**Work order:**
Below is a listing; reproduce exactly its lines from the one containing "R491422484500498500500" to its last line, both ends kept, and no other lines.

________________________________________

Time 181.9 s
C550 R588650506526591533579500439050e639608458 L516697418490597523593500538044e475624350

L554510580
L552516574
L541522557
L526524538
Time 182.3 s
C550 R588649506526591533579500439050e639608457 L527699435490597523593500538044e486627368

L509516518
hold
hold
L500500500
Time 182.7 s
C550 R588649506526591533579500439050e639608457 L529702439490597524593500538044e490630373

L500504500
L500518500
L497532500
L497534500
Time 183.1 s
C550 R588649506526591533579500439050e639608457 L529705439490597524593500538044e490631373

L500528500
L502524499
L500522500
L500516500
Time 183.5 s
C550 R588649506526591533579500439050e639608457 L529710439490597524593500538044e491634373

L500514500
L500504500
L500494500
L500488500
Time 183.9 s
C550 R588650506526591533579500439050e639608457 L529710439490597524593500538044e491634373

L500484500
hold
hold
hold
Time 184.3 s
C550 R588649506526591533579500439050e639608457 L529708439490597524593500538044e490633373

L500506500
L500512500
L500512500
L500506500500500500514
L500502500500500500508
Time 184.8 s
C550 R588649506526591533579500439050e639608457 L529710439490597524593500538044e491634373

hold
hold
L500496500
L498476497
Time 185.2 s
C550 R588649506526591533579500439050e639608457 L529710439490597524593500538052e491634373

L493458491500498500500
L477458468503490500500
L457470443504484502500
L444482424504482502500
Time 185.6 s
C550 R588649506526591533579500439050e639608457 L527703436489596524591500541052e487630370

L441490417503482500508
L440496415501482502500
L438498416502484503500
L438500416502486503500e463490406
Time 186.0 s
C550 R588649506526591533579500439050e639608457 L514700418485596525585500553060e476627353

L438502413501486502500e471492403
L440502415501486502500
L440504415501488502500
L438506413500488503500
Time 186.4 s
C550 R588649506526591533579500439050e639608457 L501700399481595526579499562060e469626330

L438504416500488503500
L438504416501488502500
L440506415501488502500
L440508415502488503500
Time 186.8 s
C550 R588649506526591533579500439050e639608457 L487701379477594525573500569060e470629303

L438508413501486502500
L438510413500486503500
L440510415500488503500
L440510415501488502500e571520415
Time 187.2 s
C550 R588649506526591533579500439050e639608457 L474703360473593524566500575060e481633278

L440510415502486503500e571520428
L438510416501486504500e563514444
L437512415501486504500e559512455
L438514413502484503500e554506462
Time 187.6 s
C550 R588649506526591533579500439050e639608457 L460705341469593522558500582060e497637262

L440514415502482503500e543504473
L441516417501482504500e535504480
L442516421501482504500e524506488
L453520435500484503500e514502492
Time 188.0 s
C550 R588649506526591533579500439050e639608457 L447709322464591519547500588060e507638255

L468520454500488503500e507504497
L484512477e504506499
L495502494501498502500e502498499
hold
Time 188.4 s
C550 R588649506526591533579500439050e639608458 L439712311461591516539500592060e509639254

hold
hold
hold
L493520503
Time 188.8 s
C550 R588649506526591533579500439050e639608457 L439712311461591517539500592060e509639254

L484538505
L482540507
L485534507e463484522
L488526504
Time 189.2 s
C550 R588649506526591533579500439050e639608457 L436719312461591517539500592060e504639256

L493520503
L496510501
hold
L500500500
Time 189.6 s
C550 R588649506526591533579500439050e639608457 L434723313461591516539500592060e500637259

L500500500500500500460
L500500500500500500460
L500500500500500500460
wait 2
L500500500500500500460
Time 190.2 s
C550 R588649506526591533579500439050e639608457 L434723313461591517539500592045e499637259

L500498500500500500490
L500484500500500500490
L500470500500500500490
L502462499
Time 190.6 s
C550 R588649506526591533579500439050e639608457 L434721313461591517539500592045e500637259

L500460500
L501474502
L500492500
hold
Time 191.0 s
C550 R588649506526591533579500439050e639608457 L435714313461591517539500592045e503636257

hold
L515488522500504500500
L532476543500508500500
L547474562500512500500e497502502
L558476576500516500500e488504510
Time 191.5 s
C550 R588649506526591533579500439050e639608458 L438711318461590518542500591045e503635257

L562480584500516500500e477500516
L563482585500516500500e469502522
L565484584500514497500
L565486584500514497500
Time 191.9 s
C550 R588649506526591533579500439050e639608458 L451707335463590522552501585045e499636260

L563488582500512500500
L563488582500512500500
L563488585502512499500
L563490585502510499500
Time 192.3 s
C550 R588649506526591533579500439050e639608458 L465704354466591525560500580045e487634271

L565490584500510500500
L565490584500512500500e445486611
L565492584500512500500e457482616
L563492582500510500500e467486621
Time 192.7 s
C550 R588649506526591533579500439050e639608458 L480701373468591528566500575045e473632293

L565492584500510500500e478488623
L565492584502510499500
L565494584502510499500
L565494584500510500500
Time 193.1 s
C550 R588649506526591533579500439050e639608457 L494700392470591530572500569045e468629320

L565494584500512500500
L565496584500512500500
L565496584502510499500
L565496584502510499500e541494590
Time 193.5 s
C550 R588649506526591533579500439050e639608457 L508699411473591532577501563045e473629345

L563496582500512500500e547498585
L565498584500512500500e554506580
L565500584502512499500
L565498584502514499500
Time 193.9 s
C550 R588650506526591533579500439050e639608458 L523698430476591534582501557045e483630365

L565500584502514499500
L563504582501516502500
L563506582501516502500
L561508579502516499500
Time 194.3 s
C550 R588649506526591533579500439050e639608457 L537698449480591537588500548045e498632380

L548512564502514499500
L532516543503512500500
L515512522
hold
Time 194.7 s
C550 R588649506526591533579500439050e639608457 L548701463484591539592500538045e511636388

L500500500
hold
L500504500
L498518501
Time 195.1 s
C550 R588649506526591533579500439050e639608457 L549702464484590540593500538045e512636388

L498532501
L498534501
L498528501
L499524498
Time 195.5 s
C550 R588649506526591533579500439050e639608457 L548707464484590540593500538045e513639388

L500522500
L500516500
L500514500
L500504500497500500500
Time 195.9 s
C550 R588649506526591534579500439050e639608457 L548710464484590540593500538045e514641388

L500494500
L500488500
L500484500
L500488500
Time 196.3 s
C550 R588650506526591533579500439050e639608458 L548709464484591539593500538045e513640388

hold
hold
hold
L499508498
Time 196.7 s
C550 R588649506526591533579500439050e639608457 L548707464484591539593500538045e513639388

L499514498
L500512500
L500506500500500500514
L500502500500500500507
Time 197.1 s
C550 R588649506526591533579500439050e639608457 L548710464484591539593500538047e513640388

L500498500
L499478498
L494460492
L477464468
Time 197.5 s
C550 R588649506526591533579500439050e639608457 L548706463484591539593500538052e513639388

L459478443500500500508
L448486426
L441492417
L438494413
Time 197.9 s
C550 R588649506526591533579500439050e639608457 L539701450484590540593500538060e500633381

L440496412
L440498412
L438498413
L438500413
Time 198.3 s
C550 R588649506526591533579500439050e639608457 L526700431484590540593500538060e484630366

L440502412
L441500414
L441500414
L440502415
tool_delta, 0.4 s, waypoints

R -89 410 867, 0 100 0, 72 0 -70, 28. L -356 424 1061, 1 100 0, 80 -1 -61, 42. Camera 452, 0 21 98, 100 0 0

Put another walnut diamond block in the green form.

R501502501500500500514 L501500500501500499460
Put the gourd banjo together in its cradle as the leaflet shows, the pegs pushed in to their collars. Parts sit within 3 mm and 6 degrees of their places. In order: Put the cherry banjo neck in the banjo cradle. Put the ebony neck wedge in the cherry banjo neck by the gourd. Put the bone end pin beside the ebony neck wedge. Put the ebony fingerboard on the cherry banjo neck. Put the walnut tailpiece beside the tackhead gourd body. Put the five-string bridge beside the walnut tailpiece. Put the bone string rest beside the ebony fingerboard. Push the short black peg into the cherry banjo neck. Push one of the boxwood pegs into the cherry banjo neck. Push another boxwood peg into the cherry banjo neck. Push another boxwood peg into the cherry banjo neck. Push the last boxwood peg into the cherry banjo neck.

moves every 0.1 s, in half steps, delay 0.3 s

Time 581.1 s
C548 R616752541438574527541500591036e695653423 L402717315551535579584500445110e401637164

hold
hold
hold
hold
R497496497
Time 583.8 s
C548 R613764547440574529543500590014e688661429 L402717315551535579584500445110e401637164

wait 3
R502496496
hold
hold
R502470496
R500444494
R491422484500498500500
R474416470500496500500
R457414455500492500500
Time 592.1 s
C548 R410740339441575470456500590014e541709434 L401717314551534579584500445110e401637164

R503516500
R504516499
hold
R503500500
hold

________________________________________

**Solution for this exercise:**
R491422484500498500500
R474416470500496500500
R457414455500492500500
Time 592.1 s
C548 R410740339441575470456500590014e541709434 L401717314551534579584500445110e401637164

R503516500
R504516499
hold
R503500500
hold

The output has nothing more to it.